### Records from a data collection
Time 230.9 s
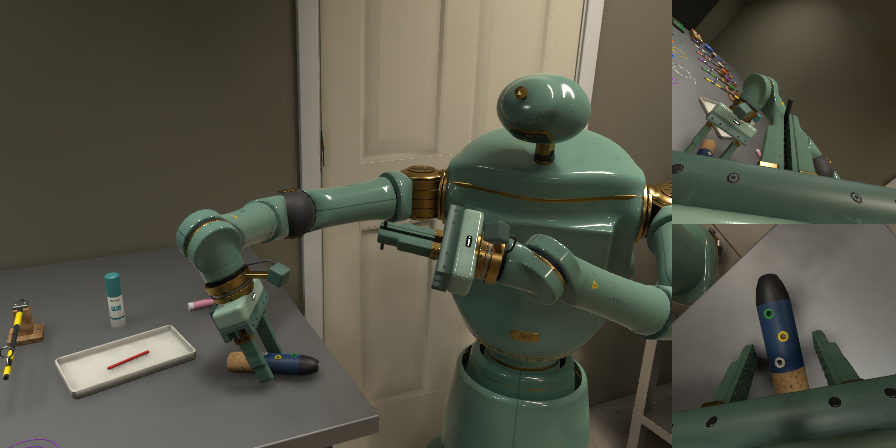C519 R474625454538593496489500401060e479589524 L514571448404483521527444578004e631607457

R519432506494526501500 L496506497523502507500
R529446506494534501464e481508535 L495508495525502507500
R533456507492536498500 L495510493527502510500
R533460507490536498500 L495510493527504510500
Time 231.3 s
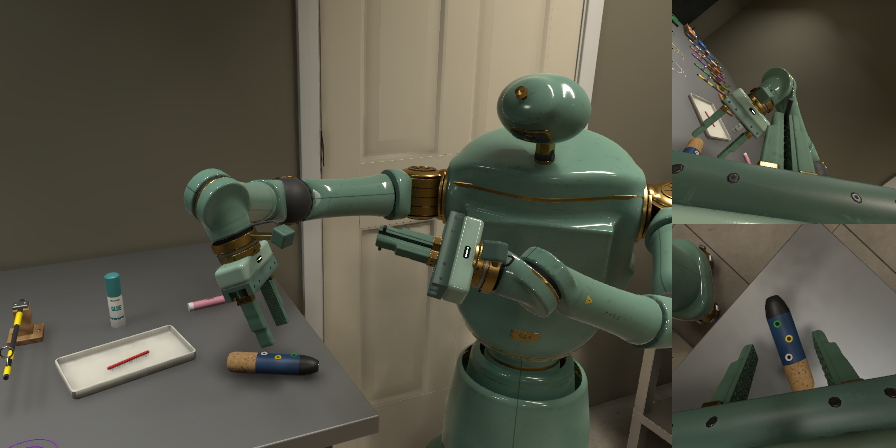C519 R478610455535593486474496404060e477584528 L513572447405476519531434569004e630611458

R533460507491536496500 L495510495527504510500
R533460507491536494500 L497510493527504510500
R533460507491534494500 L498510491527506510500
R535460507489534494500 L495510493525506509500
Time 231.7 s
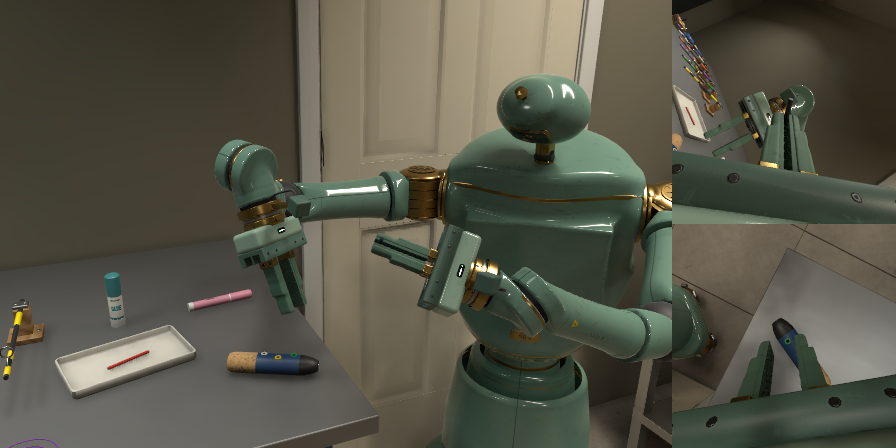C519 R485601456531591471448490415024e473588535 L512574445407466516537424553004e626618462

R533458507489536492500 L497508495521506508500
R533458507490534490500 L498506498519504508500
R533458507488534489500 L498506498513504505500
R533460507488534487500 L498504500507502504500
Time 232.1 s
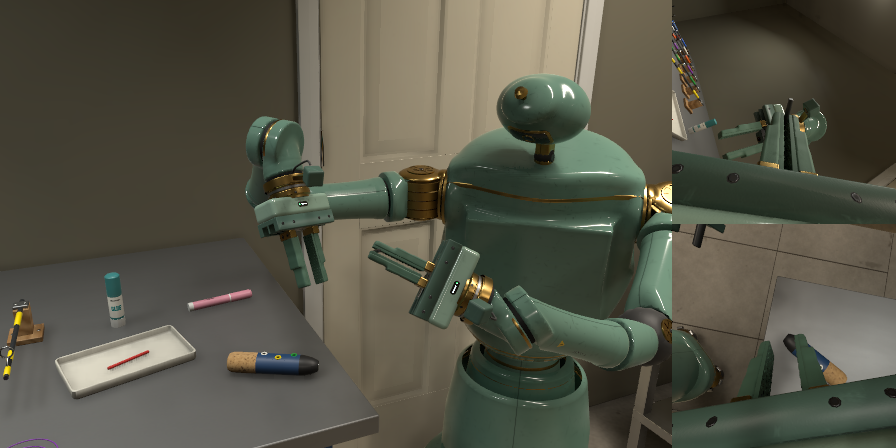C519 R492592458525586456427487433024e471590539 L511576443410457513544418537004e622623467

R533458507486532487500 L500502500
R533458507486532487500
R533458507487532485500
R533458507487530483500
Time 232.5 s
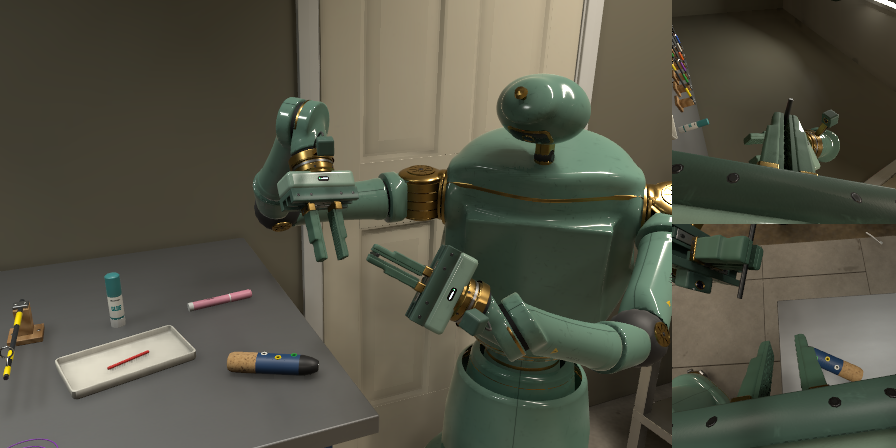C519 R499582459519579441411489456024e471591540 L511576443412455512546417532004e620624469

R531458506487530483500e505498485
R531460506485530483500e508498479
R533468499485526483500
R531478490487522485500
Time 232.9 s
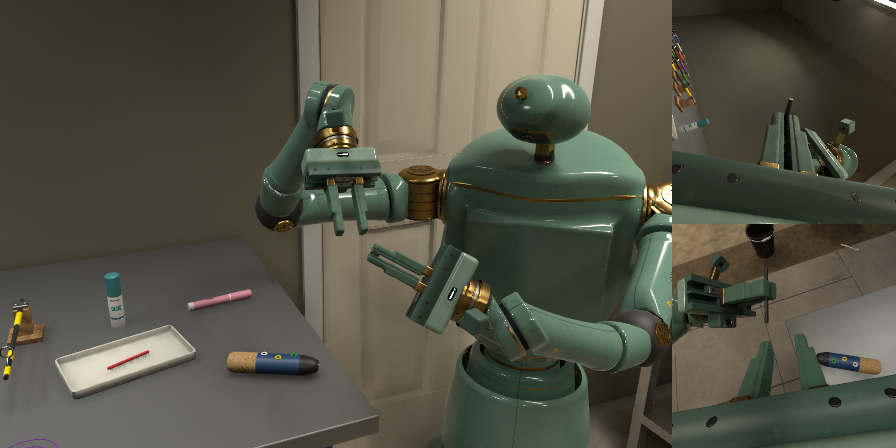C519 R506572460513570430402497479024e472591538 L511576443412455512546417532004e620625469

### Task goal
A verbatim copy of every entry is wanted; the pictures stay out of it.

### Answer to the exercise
Time 230.9 s
C519 R474625454538593496489500401060e479589524 L514571448404483521527444578004e631607457

R519432506494526501500 L496506497523502507500
R529446506494534501464e481508535 L495508495525502507500
R533456507492536498500 L495510493527502510500
R533460507490536498500 L495510493527504510500
Time 231.3 s
C519 R478610455535593486474496404060e477584528 L513572447405476519531434569004e630611458

R533460507491536496500 L495510495527504510500
R533460507491536494500 L497510493527504510500
R533460507491534494500 L498510491527506510500
R535460507489534494500 L495510493525506509500
Time 231.7 s
C519 R485601456531591471448490415024e473588535 L512574445407466516537424553004e626618462

R533458507489536492500 L497508495521506508500
R533458507490534490500 L498506498519504508500
R533458507488534489500 L498506498513504505500
R533460507488534487500 L498504500507502504500
Time 232.1 s
C519 R492592458525586456427487433024e471590539 L511576443410457513544418537004e622623467

R533458507486532487500 L500502500
R533458507486532487500
R533458507487532485500
R533458507487530483500
Time 232.5 s
C519 R499582459519579441411489456024e471591540 L511576443412455512546417532004e620624469

R531458506487530483500e505498485
R531460506485530483500e508498479
R533468499485526483500
R531478490487522485500
Time 232.9 s
C519 R506572460513570430402497479024e472591538 L511576443412455512546417532004e620625469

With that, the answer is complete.